He set off, and now with a clearer recollection of his bearings he met with better success, and presently he found the hut again. There was no one there, and there was no door to it, but at any rate there was a roof to cover him, and wooden walls for shelter, and inside there was a pile of straw, dry and plentiful, into which he could burrow for warmth while he waited.

The moisture of the mist was thick on his clothes, like dew on fleece, and his face and hands were chilled and wet with it. His long walk had tired him, and the relief of finding shelter and rest was great and he sat down on the straw and made himself as comfortable as he could. What time it was he had no idea, for he was without matches, and it was now so dark that he could not see his watch. The doorless entrance was but a glimmering greyness against the blackness of the interior, and he wondered whether, even if the mist cleared, he could find his way home before morning. Perhaps there was a moon, but time alone would show that, and his thoughts began to stray in other directions.
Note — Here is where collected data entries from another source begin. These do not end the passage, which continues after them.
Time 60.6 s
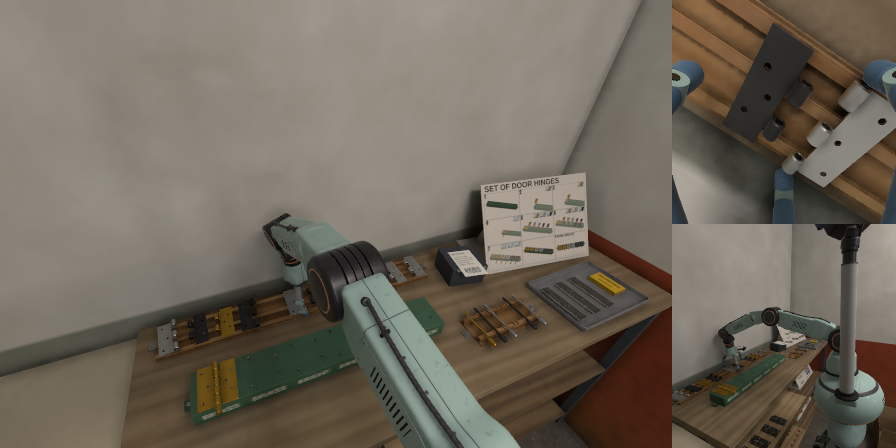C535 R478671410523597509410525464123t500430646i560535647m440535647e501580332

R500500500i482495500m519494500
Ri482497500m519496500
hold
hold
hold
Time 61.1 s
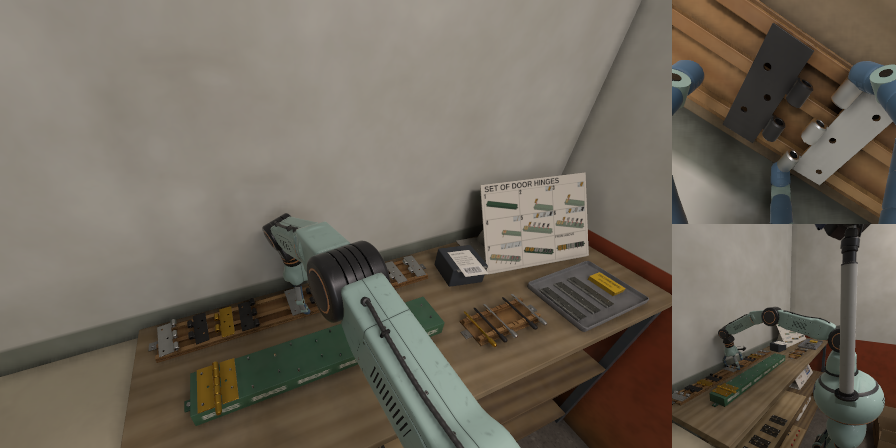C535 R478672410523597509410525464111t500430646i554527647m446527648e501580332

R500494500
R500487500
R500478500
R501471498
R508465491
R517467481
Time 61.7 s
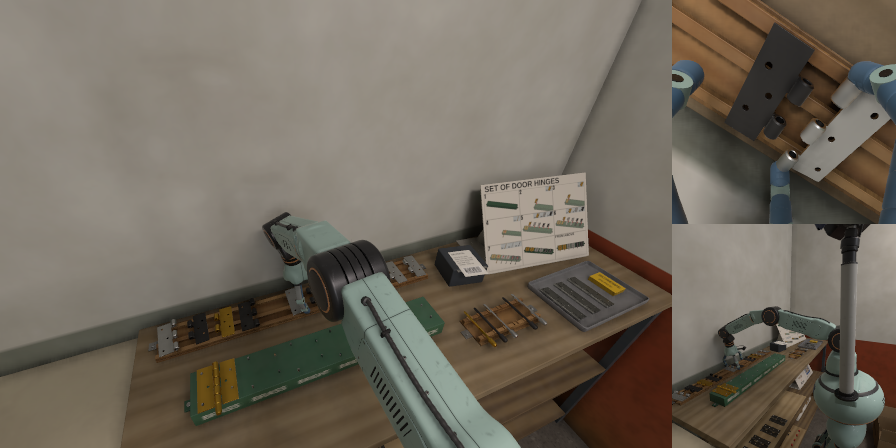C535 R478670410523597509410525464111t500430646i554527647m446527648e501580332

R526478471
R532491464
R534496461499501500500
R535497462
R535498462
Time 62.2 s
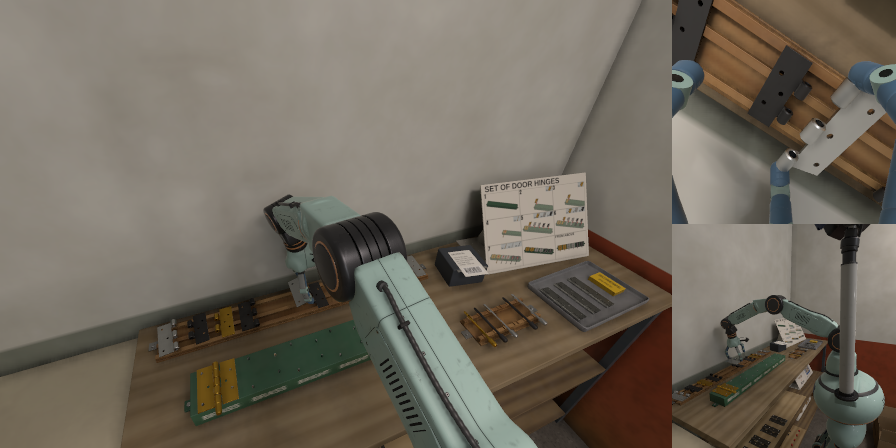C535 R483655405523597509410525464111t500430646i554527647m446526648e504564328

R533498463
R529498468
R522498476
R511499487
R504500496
It was an odd adventure: just so had old Colin, when a shepherd boy, passed the night in some such hut as this, probably within a few hundred yards of where he himself now sat, and that certainly had been no unfortunate experience for him, for on that night the splendid fortunes and prosperity of the house of which now he himself was head had been founded. Health and wealth and honour and all that his heart desired had been granted to his ancestor on that night of the legend, into the inheritance of which he had entered by his love of evil, and his hate of love.... And then the thought of Dennis came up like a bubble to the surface of his mind, Dennis whom he hated and had tried to corrupt, and who was the heir to all his splendours.

Colin was getting drowsy in the warmth of his straw-bed; for a moment, as token of that, he thought he heard Dennis’s voice, and that roused him again. But sleep was the most reasonable manner of passing these hours of waiting, which might be long; and it was certainly better than thinking about Dennis. Thicker and thicker, like the mists outside, the dusk of sleep darkened round him.

He slept soundly and dreamlessly, and woke, after some interval of the length of which he had no idea, into the full possession of his faculties, so that he had no puzzled bewilderment as to where he was or how he had come here: this waking consciousness dovetailed precisely into that which had preceded his sleep. Probably he had slept long, for he woke alert and refreshed, warm and comfortable under the straw that he had pulled over him. But close on the heels of his waking there came the conviction that he was not alone here. He had gone to sleep alone, far away from the haunts of men in the isolation of the mist, but while he slept someone had come.

He sat up, and turning looked towards the blank doorway. It was still faintly visible, a dusky oblong in the blackness, but now it framed the figure as of a man, which stood there in the entry. Some shepherd was it, who, like himself, sought shelter?

“Hullo, who is that?” said Colin. “I have lost my way, and am sheltering here till the mist clears. Lord Yardley from Stanier.”

There was silence, then very quietly a voice spoke:

“I know who you are,” it said.

Colin felt his breath catch in his throat, and a pulse beat there. This was not the voice of a shepherd come here for the lambing or for shelter, and a fantastic notion flashed into his head. Here was he, sleeping in a remote hut in the marsh at lambing-time, even as old Colin had done, and he asked himself whether some renewal or re-enactment of the legend was at hand. The idea scarcely seemed strange, so intimately did the belief in the legend beat in his blood. It was no shepherd who spoke....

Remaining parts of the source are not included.